Here a more sophisticated situation is considered, of quadratic forms over a scheme and, more generally, over an exact category with duality. Our purposes are:
$\bullet$ to establish a theory of the invariant $e^1$ in this generality;$\bullet$ to provide computations involving this invariant and show its usefulness.

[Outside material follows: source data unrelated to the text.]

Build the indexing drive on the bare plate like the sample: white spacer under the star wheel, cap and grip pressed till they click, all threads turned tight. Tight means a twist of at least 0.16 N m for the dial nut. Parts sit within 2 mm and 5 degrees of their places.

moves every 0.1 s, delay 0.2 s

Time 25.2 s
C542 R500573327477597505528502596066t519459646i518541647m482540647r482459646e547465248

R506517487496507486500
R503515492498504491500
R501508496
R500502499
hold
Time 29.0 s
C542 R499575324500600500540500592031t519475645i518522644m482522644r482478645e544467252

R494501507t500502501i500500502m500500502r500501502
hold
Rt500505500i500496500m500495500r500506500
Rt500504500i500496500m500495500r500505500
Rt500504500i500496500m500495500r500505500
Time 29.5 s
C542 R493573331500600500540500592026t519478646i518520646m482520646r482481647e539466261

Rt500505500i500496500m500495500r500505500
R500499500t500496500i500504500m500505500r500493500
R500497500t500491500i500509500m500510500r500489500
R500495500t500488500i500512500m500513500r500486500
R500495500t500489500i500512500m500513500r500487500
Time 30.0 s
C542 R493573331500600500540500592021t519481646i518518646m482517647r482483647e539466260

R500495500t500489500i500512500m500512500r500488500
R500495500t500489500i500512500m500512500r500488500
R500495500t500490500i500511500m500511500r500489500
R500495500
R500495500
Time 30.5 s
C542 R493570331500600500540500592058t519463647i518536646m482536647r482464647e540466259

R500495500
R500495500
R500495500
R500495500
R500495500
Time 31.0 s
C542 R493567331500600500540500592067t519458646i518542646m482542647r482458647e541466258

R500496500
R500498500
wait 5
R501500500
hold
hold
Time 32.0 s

We define a relative version of $e^1$ for pairs of quadratic forms with the same value of~$e^0$. This is first done in terms of loops in some bisimplicial set whose fundamental group is the $K_1$ of the underlying exact category, and next translated into the language of $4$-term double exact sequences, which allows us to carry out actual computations. An unexpected difficulty is that the value of the relative $e^1$ need not vanish even if both forms are metabolic. To make the invariant well defined on the Witt classes, we study the subgroup $H$ generated by the values of $e^1$ on the pairs of metabolic forms and define the codomain for $e^1$ by factoring out this subgroup from some obvious subquotient of $K_1$. This proves to be a correct definition of the small $k_1$ for categories; it agrees with Milnor's usual $k_1$ in the case of fields.
Next we provide applications of this new invariant by computing it for some pairs of forms over the projective line and for some forms over conics.